Seattle home prices, over the last few years have increased at a record rate. In response, the Seattle City Council passed legislation in 2019 that was intended to help reduce the cost of homeownership for many city residents. The result, however, is not as the City Council expected. Costs continue to rise for many homeowners and homebuyers in the city.
The Mandatory Housing Affordability (MHA) tax is assessed on new construction in Seattle for multi-family and commercial zone development. The fee ranges between $5.00 and $32.75 per square foot for new construction.
As is often the case with government regulations, the full impact of the new MHA tax was not fully understood. Under the existing Seattle planning statute, the definition of new construction is not clearly defined, and it has created problems for homeowners wanting to remodel their homes.
Recently, The Seattle Times reported that a family wanting to re-model their 1916, Highland Park 650-square-foot home, were assessed $11,000 in fees on a remodel that was budgeted at a modest $60,000. The families plan included an attic conversion, enclosing a porch and bringing the home up to modern building code standards. The home originally cost $325,000, still a significant amount of money, but certainly more affordable than a downtown Seattle equivalent.
Unfortunately for the homeowners, the City of Seattle planning department, in its interpretation of the building code, determined that the remodel qualified as new construction and assessed the new construction MHA tax on the home.

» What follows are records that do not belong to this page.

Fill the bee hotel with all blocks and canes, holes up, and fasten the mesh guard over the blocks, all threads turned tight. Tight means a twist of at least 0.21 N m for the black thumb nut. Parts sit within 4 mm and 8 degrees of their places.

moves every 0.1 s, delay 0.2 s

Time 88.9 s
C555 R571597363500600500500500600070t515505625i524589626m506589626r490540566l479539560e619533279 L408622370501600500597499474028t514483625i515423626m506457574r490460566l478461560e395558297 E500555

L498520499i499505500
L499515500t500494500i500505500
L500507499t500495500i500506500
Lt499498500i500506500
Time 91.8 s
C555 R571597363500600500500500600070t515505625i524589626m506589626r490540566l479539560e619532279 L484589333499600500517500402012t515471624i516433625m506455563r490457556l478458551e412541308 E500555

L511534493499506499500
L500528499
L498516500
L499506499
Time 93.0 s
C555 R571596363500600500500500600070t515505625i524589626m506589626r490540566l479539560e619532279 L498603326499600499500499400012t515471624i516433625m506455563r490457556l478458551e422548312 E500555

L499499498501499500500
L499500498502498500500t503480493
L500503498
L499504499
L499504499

The effect of the ruling, should the homeowners go ahead with the remodel, is the resale price of the home will increase. The homeowners, if they sell in the future, will want to re-coup the cost of the remodel and the additional fees in the sale price. The affordable home just got a little more expensive and priced out of the reach of many first-time homebuyers.
Since minimizing residential displacement is a core value of the MHA, the high fee would seem in contradiction to what the MHA legislation was supposed to achieve, low cost affordable housing. MHA is just one of many regulations that the City of Seattle imposes on remodeling homes that increases the cost of all housing, not just the home that the tax is assessed against. As a home value is artificially increased due to excessive taxes and fees, the homes around it will also go up in value.
Another example the negative affect of over regulation are the excessive fees added to new construction. These fees are all passed onto the home buyer in the purchase price of the home. Many construction fees are relatively small, compared to the overall cost of the home, but every fee added increases the cost of the home.
Its death by a thousand paper cuts, or in this case taxes and fees.
If Seattle wants affordable housing, the City Council needs to permanently repeal the more onerous regulations and stop passing new ones. Additionally, any new regulations the City Council decides to pass, similar to the state legislature that is required to attach a fiscal impact analysis to all new legislation, must be properly assessed for its effect not just on the city budget, but its effect on the cost of construction of the home.
In the meantime, not wanting to wait for the Seattle City Council to reduce the fees, the homeowners in Highland Park hired an attorney at the Institute for Justice (IJ) to take up their case with the City of Seattle. With IJ's advocacy the City changed its mind on the fees and on September 2, 2020 the homeowners received their permit for the remodel.